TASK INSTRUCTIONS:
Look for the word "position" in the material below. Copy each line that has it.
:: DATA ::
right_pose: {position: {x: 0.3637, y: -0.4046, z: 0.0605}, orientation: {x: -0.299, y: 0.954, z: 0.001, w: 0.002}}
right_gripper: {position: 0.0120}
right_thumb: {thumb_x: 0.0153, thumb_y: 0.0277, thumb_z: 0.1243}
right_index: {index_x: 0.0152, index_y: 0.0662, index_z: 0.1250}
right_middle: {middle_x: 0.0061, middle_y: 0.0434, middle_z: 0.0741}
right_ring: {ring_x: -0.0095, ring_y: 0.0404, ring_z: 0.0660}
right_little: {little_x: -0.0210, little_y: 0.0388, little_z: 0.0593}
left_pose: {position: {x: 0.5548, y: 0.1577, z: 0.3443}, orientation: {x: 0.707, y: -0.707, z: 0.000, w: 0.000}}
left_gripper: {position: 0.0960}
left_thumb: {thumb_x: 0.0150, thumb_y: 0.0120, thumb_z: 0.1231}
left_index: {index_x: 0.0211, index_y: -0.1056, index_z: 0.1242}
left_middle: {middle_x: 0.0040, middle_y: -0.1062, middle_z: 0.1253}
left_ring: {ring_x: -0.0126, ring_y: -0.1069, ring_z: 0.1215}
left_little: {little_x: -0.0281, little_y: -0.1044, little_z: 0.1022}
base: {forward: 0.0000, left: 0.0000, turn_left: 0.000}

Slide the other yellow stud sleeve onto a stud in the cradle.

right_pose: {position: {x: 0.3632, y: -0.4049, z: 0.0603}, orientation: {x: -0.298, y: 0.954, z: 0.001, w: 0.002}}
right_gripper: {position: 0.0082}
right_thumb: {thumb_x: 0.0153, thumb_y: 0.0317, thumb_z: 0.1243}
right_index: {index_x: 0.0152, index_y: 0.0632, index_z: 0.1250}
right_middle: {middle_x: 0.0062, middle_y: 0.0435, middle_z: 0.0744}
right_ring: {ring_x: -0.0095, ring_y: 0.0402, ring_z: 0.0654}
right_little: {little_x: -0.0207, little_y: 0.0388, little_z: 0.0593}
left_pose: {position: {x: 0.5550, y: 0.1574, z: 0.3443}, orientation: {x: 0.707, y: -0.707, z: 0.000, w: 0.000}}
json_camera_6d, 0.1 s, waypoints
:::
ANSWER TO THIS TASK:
right_pose: {position: {x: 0.3637, y: -0.4046, z: 0.0605}, orientation: {x: -0.299, y: 0.954, z: 0.001, w: 0.002}}
right_gripper: {position: 0.0120}
left_pose: {position: {x: 0.5548, y: 0.1577, z: 0.3443}, orientation: {x: 0.707, y: -0.707, z: 0.000, w: 0.000}}
left_gripper: {position: 0.0960}
right_pose: {position: {x: 0.3632, y: -0.4049, z: 0.0603}, orientation: {x: -0.298, y: 0.954, z: 0.001, w: 0.002}}
right_gripper: {position: 0.0082}
left_pose: {position: {x: 0.5550, y: 0.1574, z: 0.3443}, orientation: {x: 0.707, y: -0.707, z: 0.000, w: 0.000}}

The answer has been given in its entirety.